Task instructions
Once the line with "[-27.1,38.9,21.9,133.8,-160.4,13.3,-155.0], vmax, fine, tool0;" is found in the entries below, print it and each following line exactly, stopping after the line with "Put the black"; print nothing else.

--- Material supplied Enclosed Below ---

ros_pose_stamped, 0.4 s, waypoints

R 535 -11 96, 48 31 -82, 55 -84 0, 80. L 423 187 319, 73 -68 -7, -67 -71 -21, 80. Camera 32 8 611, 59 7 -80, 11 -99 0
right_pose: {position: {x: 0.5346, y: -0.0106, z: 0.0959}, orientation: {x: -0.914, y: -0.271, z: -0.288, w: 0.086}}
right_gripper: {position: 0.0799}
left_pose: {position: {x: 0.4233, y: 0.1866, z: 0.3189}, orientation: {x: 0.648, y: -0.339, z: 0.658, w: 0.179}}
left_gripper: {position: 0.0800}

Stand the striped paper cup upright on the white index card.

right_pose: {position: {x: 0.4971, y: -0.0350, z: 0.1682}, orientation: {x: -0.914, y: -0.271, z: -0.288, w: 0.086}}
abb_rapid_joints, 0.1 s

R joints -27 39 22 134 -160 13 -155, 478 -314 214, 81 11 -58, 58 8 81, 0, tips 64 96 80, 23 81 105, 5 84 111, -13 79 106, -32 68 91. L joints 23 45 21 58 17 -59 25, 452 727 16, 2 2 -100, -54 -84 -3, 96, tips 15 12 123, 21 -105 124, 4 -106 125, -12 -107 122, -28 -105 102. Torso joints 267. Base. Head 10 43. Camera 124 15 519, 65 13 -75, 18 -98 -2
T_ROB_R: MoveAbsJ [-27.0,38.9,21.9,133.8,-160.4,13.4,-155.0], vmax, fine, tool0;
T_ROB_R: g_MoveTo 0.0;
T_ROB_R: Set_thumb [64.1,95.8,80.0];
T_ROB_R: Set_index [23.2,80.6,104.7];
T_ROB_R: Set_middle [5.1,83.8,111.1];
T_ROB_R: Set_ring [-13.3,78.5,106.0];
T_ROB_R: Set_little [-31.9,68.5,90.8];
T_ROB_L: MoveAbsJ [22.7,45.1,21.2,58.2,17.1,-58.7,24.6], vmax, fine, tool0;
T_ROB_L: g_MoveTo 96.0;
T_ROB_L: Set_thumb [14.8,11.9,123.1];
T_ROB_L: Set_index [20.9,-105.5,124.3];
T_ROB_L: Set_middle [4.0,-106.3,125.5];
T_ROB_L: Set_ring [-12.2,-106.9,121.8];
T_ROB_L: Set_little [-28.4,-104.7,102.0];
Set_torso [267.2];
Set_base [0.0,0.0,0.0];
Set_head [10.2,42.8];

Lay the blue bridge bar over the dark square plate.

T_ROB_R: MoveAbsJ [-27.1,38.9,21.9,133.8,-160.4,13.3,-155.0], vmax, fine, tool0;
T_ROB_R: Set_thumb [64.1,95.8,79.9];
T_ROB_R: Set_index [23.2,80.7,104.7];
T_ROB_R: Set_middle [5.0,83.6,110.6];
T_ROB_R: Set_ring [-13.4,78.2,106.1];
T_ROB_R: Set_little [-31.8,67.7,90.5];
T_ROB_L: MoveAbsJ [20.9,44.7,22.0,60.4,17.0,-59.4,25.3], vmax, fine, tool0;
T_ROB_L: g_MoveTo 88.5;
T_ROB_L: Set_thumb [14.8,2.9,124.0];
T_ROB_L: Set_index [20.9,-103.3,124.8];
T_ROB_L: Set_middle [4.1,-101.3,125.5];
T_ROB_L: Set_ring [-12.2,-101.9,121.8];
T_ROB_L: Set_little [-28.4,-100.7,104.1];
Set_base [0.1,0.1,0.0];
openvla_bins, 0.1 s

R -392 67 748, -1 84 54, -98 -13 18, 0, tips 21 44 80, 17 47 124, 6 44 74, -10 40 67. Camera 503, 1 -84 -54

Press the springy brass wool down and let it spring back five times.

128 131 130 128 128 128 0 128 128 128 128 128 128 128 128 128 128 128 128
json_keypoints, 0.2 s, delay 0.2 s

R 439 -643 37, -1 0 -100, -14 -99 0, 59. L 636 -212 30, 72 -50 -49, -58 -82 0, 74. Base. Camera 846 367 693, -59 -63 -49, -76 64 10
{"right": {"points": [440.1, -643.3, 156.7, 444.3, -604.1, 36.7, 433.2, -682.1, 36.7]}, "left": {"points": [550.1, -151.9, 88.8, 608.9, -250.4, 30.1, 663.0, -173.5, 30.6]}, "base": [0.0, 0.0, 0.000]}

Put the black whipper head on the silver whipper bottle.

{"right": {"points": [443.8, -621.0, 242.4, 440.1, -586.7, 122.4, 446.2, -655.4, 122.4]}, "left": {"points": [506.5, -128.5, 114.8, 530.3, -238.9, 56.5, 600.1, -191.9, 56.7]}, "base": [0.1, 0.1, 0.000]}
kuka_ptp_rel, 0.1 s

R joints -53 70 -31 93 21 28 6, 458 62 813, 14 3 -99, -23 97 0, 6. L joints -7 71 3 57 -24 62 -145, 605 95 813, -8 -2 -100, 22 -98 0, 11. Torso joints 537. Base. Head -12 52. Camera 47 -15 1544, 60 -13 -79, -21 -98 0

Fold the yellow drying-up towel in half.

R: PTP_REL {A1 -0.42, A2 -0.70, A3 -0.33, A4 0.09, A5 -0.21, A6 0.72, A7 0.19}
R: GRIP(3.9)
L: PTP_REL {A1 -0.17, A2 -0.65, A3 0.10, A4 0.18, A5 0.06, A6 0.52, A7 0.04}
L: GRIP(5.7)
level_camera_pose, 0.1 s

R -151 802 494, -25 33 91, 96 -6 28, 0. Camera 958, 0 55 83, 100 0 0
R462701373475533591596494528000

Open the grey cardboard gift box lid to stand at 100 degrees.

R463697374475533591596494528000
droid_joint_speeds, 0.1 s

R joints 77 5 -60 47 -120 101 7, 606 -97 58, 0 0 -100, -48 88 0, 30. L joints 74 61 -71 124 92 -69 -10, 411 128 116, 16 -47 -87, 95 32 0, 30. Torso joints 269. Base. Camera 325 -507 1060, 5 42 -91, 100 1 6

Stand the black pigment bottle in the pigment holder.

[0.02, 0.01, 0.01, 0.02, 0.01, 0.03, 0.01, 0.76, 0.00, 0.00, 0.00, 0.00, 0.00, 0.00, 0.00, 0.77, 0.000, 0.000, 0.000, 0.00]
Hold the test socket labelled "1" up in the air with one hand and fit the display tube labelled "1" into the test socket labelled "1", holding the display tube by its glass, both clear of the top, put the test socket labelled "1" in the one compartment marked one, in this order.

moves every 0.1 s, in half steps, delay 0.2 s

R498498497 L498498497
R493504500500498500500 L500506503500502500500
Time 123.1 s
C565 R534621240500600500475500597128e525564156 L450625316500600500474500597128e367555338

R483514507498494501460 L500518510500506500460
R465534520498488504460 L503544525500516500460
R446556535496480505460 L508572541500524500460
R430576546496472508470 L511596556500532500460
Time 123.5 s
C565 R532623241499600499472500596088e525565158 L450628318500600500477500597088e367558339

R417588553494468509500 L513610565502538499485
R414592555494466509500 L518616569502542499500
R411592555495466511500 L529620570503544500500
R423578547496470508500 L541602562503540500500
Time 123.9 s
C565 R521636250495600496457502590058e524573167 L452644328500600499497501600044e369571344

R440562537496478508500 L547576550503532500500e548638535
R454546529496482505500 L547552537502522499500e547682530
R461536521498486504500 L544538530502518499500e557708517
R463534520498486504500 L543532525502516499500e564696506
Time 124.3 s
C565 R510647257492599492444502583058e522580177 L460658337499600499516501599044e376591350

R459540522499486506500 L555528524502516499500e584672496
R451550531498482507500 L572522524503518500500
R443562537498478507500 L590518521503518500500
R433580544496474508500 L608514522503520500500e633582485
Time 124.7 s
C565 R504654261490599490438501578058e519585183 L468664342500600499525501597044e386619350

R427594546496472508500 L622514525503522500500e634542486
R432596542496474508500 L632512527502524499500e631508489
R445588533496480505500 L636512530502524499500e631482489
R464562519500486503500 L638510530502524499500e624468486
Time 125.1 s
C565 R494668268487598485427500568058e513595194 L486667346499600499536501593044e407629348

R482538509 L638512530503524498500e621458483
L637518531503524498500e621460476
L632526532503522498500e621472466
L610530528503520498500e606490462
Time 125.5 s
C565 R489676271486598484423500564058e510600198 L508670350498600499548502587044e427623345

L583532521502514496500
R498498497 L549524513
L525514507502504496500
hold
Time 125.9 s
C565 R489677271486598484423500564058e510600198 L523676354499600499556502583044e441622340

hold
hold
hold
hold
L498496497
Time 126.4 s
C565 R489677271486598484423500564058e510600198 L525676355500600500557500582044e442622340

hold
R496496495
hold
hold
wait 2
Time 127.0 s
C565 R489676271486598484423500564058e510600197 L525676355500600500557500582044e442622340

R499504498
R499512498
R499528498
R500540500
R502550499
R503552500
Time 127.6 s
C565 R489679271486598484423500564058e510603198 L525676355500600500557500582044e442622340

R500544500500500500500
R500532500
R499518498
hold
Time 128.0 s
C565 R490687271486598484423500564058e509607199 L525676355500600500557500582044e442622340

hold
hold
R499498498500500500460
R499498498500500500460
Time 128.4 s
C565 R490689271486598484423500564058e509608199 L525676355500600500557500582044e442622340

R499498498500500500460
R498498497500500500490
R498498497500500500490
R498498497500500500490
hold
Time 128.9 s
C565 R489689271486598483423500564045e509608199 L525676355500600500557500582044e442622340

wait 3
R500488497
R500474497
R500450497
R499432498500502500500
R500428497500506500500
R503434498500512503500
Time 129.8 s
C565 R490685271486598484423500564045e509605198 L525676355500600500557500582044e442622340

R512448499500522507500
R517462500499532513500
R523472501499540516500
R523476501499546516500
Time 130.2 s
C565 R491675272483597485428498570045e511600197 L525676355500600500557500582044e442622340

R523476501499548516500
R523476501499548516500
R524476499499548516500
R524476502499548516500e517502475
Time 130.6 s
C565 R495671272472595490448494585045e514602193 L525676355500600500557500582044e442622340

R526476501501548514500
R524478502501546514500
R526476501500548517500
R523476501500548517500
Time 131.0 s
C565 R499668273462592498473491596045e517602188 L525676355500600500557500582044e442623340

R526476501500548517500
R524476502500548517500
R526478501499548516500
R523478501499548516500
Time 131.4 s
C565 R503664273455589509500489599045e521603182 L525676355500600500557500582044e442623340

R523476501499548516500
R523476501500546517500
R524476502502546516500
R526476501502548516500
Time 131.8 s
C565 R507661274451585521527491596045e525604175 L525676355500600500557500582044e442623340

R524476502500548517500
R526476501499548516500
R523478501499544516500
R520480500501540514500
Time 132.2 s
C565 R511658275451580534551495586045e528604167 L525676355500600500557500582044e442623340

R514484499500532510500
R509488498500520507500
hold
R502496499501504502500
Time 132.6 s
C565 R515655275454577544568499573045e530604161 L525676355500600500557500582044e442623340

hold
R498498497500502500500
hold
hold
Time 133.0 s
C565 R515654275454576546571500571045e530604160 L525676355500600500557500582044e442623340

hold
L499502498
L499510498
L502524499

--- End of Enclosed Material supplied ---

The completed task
T_ROB_R: MoveAbsJ [-27.1,38.9,21.9,133.8,-160.4,13.3,-155.0], vmax, fine, tool0;
T_ROB_R: Set_thumb [64.1,95.8,79.9];
T_ROB_R: Set_index [23.2,80.7,104.7];
T_ROB_R: Set_middle [5.0,83.6,110.6];
T_ROB_R: Set_ring [-13.4,78.2,106.1];
T_ROB_R: Set_little [-31.8,67.7,90.5];
T_ROB_L: MoveAbsJ [20.9,44.7,22.0,60.4,17.0,-59.4,25.3], vmax, fine, tool0;
T_ROB_L: g_MoveTo 88.5;
T_ROB_L: Set_thumb [14.8,2.9,124.0];
T_ROB_L: Set_index [20.9,-103.3,124.8];
T_ROB_L: Set_middle [4.1,-101.3,125.5];
T_ROB_L: Set_ring [-12.2,-101.9,121.8];
T_ROB_L: Set_little [-28.4,-100.7,104.1];
Set_base [0.1,0.1,0.0];
openvla_bins, 0.1 s

R -392 67 748, -1 84 54, -98 -13 18, 0, tips 21 44 80, 17 47 124, 6 44 74, -10 40 67. Camera 503, 1 -84 -54

Press the springy brass wool down and let it spring back five times.

128 131 130 128 128 128 0 128 128 128 128 128 128 128 128 128 128 128 128
json_keypoints, 0.2 s, delay 0.2 s

R 439 -643 37, -1 0 -100, -14 -99 0, 59. L 636 -212 30, 72 -50 -49, -58 -82 0, 74. Base. Camera 846 367 693, -59 -63 -49, -76 64 10
{"right": {"points": [440.1, -643.3, 156.7, 444.3, -604.1, 36.7, 433.2, -682.1, 36.7]}, "left": {"points": [550.1, -151.9, 88.8, 608.9, -250.4, 30.1, 663.0, -173.5, 30.6]}, "base": [0.0, 0.0, 0.000]}

Put the black whipper head on the silver whipper bottle.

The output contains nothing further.